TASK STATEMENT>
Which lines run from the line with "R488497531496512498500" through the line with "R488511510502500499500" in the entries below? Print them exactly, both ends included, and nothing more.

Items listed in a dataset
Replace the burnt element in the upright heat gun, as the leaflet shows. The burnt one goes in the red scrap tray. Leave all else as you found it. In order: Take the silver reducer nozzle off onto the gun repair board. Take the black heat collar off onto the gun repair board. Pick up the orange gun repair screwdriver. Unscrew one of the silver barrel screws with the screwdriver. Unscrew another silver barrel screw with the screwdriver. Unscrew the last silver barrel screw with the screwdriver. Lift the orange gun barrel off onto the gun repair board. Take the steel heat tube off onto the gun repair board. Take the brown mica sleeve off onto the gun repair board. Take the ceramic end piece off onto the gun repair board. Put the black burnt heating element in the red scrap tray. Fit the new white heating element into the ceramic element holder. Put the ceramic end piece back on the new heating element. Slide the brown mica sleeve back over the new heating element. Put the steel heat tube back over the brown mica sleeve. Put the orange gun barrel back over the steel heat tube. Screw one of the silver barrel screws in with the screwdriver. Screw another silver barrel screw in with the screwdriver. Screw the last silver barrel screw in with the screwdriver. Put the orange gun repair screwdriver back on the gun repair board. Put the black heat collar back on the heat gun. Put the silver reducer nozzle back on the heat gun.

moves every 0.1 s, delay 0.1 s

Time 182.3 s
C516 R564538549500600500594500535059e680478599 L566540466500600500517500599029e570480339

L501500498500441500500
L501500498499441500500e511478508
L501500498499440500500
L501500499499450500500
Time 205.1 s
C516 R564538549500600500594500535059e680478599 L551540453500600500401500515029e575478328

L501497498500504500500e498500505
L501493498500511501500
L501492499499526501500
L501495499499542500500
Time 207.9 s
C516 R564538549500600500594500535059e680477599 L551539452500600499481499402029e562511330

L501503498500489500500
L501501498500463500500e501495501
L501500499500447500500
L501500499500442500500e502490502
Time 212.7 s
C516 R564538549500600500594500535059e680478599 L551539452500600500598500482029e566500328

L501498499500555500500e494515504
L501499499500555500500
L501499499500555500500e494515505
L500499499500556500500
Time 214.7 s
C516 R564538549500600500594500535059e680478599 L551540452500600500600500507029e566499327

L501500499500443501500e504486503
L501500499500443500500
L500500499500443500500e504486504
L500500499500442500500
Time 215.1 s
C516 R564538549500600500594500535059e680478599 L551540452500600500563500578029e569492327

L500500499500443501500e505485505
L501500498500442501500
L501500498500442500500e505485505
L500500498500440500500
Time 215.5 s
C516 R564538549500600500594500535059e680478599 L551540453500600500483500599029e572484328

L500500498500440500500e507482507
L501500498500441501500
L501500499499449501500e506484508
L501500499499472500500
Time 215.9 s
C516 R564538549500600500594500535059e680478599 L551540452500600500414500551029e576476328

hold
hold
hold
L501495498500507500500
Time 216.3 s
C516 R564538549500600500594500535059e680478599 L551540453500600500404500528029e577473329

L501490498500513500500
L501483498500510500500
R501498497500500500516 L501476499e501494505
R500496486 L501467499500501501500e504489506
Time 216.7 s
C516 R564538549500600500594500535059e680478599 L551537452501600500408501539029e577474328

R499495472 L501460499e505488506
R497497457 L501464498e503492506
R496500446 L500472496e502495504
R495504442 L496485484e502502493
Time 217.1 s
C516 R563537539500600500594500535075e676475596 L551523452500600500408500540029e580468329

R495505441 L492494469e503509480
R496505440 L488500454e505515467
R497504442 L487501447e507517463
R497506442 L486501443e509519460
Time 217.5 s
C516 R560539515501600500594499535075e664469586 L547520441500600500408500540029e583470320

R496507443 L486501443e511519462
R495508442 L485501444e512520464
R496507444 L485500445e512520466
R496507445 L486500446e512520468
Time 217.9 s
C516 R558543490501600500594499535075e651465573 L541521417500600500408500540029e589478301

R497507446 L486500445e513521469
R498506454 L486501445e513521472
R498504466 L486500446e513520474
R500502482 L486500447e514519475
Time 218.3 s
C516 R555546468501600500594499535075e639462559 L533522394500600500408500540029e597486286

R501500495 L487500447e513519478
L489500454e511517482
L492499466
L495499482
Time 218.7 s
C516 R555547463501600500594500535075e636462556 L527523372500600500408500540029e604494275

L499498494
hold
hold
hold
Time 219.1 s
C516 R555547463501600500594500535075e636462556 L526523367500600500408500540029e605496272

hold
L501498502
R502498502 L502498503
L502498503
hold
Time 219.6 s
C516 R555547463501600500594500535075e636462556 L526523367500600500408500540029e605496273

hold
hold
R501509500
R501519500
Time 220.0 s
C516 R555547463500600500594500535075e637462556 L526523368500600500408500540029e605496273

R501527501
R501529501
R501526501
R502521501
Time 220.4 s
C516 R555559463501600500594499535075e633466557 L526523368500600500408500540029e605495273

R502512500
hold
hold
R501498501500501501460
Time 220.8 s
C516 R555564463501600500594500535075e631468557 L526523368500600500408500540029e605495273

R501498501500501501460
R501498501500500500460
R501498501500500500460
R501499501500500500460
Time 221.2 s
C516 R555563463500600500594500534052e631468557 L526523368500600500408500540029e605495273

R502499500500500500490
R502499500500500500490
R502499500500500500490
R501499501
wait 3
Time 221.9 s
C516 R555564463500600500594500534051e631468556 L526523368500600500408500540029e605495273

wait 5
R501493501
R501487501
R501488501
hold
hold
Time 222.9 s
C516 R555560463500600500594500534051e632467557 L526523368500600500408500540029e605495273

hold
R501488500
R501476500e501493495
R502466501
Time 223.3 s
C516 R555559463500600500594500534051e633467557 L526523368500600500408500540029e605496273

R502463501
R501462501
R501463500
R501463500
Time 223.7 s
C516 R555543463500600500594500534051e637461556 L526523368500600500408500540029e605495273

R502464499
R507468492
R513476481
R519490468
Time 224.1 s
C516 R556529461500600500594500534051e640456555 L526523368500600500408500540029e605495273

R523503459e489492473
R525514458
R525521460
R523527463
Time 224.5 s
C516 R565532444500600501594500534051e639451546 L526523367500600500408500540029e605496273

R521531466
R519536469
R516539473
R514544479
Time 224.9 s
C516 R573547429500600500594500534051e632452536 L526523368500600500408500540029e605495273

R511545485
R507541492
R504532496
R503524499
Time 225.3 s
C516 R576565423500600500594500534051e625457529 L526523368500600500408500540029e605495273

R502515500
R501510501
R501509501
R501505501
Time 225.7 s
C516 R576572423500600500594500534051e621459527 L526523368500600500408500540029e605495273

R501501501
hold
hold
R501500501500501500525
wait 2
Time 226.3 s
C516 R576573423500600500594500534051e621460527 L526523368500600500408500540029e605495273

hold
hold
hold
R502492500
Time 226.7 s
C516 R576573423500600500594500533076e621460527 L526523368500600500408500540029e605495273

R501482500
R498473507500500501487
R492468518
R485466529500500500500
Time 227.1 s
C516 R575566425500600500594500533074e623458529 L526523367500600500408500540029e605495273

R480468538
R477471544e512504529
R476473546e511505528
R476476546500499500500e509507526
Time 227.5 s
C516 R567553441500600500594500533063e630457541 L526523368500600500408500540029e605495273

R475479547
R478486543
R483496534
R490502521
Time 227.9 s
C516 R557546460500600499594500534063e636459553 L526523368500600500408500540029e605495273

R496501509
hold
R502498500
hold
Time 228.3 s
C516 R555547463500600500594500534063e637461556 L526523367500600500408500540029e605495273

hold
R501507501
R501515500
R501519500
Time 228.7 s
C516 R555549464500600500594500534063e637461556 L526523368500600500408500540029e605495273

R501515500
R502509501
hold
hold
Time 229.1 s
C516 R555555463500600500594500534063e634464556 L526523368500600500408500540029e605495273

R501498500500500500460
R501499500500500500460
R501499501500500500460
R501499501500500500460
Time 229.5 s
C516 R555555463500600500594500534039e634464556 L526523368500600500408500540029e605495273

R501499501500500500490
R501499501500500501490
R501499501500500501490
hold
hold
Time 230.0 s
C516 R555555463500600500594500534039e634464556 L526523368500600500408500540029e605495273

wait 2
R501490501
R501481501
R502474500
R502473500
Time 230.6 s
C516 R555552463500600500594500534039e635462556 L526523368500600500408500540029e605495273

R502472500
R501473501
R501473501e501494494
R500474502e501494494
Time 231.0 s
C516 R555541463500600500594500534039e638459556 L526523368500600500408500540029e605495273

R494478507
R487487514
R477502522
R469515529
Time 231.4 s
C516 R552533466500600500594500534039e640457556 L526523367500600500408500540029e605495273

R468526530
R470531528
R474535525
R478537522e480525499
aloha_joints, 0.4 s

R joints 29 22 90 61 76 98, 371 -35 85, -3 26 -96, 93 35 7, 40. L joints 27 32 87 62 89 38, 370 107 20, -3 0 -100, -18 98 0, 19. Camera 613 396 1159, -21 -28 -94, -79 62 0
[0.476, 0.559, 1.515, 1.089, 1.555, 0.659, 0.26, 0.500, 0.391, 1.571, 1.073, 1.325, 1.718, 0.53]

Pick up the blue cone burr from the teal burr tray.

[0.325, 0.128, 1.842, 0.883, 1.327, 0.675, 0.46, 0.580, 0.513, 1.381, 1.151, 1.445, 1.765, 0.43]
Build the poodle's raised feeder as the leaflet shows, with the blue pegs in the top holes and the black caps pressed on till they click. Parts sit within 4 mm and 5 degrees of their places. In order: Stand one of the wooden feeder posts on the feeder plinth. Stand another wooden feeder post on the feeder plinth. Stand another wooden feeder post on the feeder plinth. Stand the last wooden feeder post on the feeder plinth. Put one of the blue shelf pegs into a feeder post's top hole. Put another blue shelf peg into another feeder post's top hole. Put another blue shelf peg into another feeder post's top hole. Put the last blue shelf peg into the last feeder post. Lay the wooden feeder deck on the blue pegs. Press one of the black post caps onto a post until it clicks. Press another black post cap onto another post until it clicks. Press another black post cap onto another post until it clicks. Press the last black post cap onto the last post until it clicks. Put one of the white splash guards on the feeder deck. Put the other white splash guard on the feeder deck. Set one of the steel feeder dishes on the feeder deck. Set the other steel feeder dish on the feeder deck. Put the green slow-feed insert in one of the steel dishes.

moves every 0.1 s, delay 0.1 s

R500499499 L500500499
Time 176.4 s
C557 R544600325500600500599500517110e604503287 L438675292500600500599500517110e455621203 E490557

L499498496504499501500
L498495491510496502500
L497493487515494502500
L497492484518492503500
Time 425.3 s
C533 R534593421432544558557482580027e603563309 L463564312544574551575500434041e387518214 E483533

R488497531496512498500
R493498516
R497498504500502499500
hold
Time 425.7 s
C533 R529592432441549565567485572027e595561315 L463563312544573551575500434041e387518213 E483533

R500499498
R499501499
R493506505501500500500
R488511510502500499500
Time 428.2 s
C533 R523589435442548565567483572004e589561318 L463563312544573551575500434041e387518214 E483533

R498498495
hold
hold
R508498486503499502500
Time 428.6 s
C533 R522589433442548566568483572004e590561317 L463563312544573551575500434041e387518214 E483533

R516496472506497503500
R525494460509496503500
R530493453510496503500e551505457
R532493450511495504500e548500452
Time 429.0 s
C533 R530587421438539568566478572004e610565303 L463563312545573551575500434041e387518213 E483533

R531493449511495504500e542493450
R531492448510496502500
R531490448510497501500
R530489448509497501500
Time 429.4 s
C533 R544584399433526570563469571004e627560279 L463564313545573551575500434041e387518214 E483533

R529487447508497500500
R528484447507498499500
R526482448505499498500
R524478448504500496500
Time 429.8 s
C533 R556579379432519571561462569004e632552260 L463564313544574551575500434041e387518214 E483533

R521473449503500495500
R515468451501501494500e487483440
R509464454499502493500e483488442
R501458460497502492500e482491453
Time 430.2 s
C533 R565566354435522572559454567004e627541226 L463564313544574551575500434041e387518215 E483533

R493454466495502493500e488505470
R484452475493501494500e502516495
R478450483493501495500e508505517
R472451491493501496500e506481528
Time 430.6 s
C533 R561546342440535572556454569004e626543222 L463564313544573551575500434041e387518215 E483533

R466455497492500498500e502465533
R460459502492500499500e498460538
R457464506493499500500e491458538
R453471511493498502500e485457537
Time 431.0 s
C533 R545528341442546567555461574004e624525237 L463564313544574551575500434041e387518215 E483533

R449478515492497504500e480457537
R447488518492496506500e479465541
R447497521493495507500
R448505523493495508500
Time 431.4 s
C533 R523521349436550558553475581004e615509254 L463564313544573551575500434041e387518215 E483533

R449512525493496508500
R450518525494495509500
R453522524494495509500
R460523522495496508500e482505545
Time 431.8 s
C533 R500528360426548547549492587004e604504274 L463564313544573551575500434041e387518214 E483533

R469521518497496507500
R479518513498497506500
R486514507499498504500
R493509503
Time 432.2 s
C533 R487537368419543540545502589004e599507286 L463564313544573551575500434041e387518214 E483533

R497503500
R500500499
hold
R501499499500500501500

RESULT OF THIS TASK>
R488497531496512498500
R493498516
R497498504500502499500
hold
Time 425.7 s
C533 R529592432441549565567485572027e595561315 L463563312544573551575500434041e387518213 E483533

R500499498
R499501499
R493506505501500500500
R488511510502500499500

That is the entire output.